Yes. The SynthID watermark is invisible and does not affect commercial rights. Both Reels and TikTok are moving toward privileging watermarked AI content under their 2026 labelling rules, so leave SynthID on.
Do I need a paid Google AI subscription?
For the Gemini app and Google Flow, yes: Google AI Plus, Pro, or Ultra. YouTube Shorts and the YouTube Create app get Omni Flash at no cost during the rollout.
How does Omni Flash compare to HeyGen Avatar V?
HeyGen Avatar V is built for long-form talking heads up to 30 minutes with phoneme-level lip sync in 175+ languages. Omni Flash is built for short, multi-input clips with conversational editing. They are complementary, not competitors. Most serious avatar accounts will end up running both.
Can I edit the audio or speech inside a clip Omni generated?

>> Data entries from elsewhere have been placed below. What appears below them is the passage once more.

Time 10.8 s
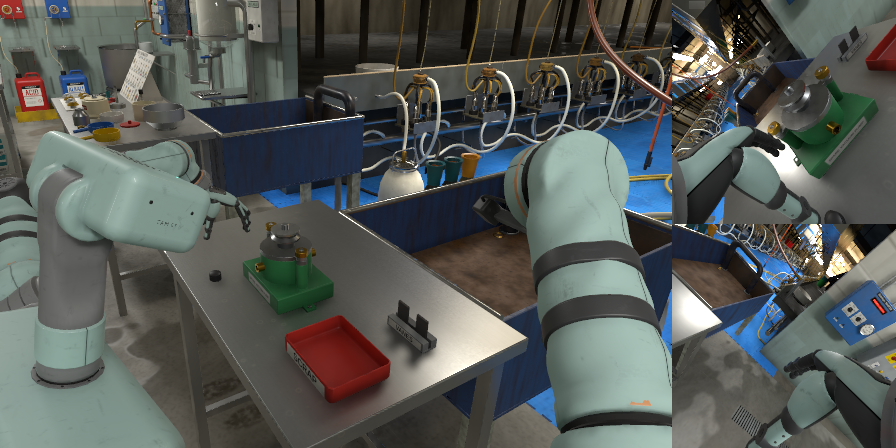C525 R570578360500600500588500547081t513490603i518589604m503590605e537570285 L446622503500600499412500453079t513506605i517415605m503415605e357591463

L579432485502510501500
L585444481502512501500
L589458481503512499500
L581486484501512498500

Not yet. Google is holding back general-purpose audio and speech editing for now while it tests the safety story. Avatar voice and music behavior are the only audio-side controls in the launch build.
When will the Omni API arrive for developers?
Google says the developer and enterprise API rollout is coming in the next few weeks. If history holds for Veo and Nano Banana 2, expect access through Google AI Studio first, with pricing tiers between Veo 3.1 and Seedance 2.0.